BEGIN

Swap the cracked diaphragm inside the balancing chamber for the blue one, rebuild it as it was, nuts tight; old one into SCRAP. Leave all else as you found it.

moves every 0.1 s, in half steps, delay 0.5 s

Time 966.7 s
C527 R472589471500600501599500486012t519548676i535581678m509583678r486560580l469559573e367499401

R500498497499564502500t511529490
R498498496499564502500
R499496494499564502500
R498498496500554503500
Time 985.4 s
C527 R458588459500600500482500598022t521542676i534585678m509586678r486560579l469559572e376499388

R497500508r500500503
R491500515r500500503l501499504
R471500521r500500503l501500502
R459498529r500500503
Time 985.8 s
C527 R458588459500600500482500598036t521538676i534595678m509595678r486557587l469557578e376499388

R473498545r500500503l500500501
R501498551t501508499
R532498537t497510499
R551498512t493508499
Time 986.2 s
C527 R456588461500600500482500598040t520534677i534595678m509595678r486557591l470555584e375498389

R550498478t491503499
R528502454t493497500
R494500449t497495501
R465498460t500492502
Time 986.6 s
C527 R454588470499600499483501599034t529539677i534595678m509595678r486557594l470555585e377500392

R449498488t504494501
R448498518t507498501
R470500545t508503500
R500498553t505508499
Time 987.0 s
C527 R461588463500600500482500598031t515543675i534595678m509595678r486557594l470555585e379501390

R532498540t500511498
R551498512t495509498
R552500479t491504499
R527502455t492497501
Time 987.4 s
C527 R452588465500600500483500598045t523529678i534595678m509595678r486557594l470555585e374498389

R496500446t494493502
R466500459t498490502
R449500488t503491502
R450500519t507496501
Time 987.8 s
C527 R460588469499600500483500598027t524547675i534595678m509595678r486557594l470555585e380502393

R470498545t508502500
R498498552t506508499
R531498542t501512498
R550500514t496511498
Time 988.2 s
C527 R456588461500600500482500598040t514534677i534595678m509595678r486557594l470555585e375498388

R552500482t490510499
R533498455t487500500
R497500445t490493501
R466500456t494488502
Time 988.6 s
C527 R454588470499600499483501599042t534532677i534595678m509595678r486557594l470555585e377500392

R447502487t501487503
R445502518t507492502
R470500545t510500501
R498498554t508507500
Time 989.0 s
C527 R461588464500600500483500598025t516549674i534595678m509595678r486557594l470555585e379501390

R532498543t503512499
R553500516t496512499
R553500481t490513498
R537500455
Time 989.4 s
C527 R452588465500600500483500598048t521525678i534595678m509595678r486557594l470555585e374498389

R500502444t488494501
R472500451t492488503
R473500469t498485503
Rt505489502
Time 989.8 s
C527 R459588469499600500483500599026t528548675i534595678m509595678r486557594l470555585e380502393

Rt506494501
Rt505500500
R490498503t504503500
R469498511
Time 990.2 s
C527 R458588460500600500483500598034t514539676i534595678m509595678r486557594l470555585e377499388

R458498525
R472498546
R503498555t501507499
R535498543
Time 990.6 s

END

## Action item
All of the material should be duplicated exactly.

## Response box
Swap the cracked diaphragm inside the balancing chamber for the blue one, rebuild it as it was, nuts tight; old one into SCRAP. Leave all else as you found it.

moves every 0.1 s, in half steps, delay 0.5 s

Time 966.7 s
C527 R472589471500600501599500486012t519548676i535581678m509583678r486560580l469559573e367499401

R500498497499564502500t511529490
R498498496499564502500
R499496494499564502500
R498498496500554503500
Time 985.4 s
C527 R458588459500600500482500598022t521542676i534585678m509586678r486560579l469559572e376499388

R497500508r500500503
R491500515r500500503l501499504
R471500521r500500503l501500502
R459498529r500500503
Time 985.8 s
C527 R458588459500600500482500598036t521538676i534595678m509595678r486557587l469557578e376499388

R473498545r500500503l500500501
R501498551t501508499
R532498537t497510499
R551498512t493508499
Time 986.2 s
C527 R456588461500600500482500598040t520534677i534595678m509595678r486557591l470555584e375498389

R550498478t491503499
R528502454t493497500
R494500449t497495501
R465498460t500492502
Time 986.6 s
C527 R454588470499600499483501599034t529539677i534595678m509595678r486557594l470555585e377500392

R449498488t504494501
R448498518t507498501
R470500545t508503500
R500498553t505508499
Time 987.0 s
C527 R461588463500600500482500598031t515543675i534595678m509595678r486557594l470555585e379501390

R532498540t500511498
R551498512t495509498
R552500479t491504499
R527502455t492497501
Time 987.4 s
C527 R452588465500600500483500598045t523529678i534595678m509595678r486557594l470555585e374498389

R496500446t494493502
R466500459t498490502
R449500488t503491502
R450500519t507496501
Time 987.8 s
C527 R460588469499600500483500598027t524547675i534595678m509595678r486557594l470555585e380502393

R470498545t508502500
R498498552t506508499
R531498542t501512498
R550500514t496511498
Time 988.2 s
C527 R456588461500600500482500598040t514534677i534595678m509595678r486557594l470555585e375498388

R552500482t490510499
R533498455t487500500
R497500445t490493501
R466500456t494488502
Time 988.6 s
C527 R454588470499600499483501599042t534532677i534595678m509595678r486557594l470555585e377500392

R447502487t501487503
R445502518t507492502
R470500545t510500501
R498498554t508507500
Time 989.0 s
C527 R461588464500600500483500598025t516549674i534595678m509595678r486557594l470555585e379501390

R532498543t503512499
R553500516t496512499
R553500481t490513498
R537500455
Time 989.4 s
C527 R452588465500600500483500598048t521525678i534595678m509595678r486557594l470555585e374498389

R500502444t488494501
R472500451t492488503
R473500469t498485503
Rt505489502
Time 989.8 s
C527 R459588469499600500483500599026t528548675i534595678m509595678r486557594l470555585e380502393

Rt506494501
Rt505500500
R490498503t504503500
R469498511
Time 990.2 s
C527 R458588460500600500483500598034t514539676i534595678m509595678r486557594l470555585e377499388

R458498525
R472498546
R503498555t501507499
R535498543
Time 990.6 s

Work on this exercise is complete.